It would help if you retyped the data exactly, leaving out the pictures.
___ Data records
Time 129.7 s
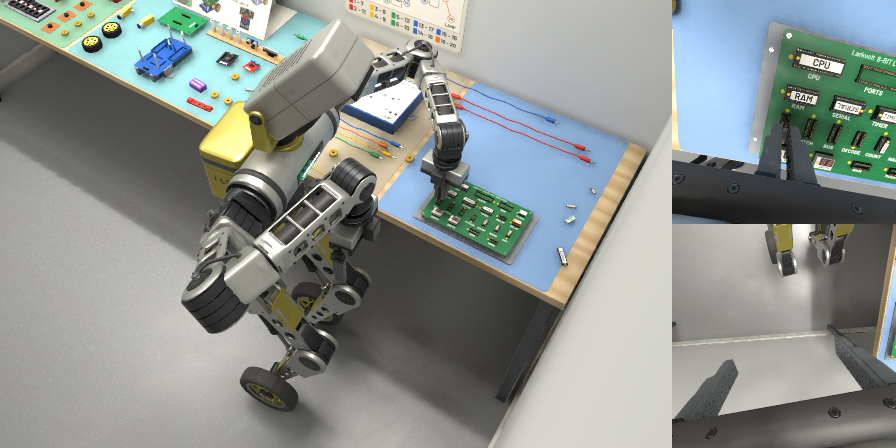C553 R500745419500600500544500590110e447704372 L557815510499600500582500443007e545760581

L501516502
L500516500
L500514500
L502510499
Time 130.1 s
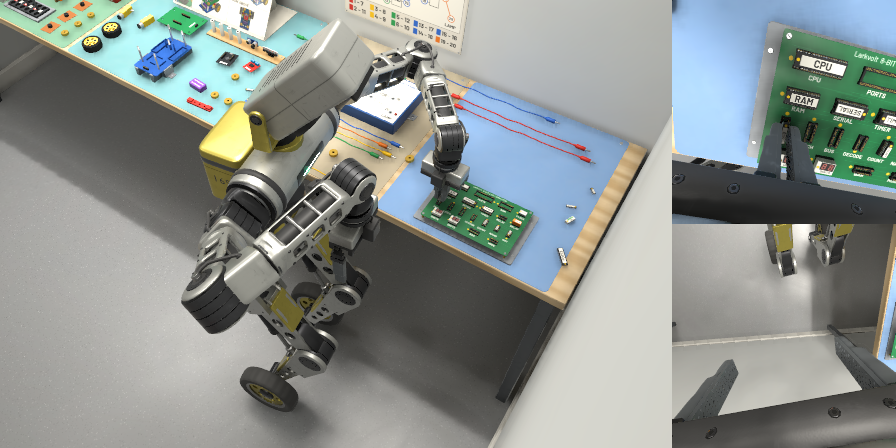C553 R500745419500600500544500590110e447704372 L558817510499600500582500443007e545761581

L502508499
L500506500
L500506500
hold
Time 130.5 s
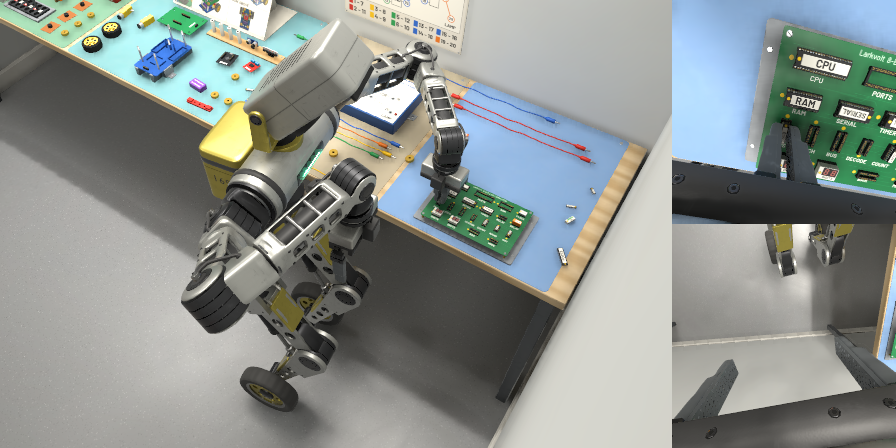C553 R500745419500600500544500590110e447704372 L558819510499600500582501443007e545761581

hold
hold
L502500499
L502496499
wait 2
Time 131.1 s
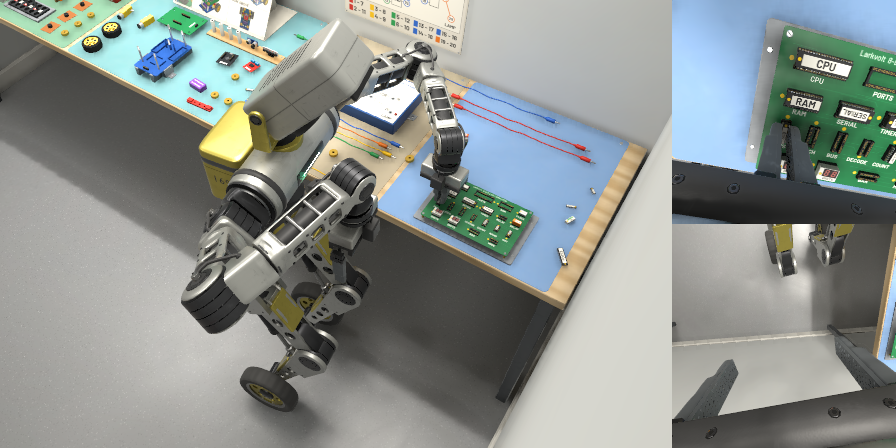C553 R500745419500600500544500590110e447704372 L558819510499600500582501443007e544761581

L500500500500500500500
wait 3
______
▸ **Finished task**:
Time 129.7 s
C553 R500745419500600500544500590110e447704372 L557815510499600500582500443007e545760581

L501516502
L500516500
L500514500
L502510499
Time 130.1 s
C553 R500745419500600500544500590110e447704372 L558817510499600500582500443007e545761581

L502508499
L500506500
L500506500
hold
Time 130.5 s
C553 R500745419500600500544500590110e447704372 L558819510499600500582501443007e545761581

hold
hold
L502500499
L502496499
wait 2
Time 131.1 s
C553 R500745419500600500544500590110e447704372 L558819510499600500582501443007e544761581

L500500500500500500500
wait 3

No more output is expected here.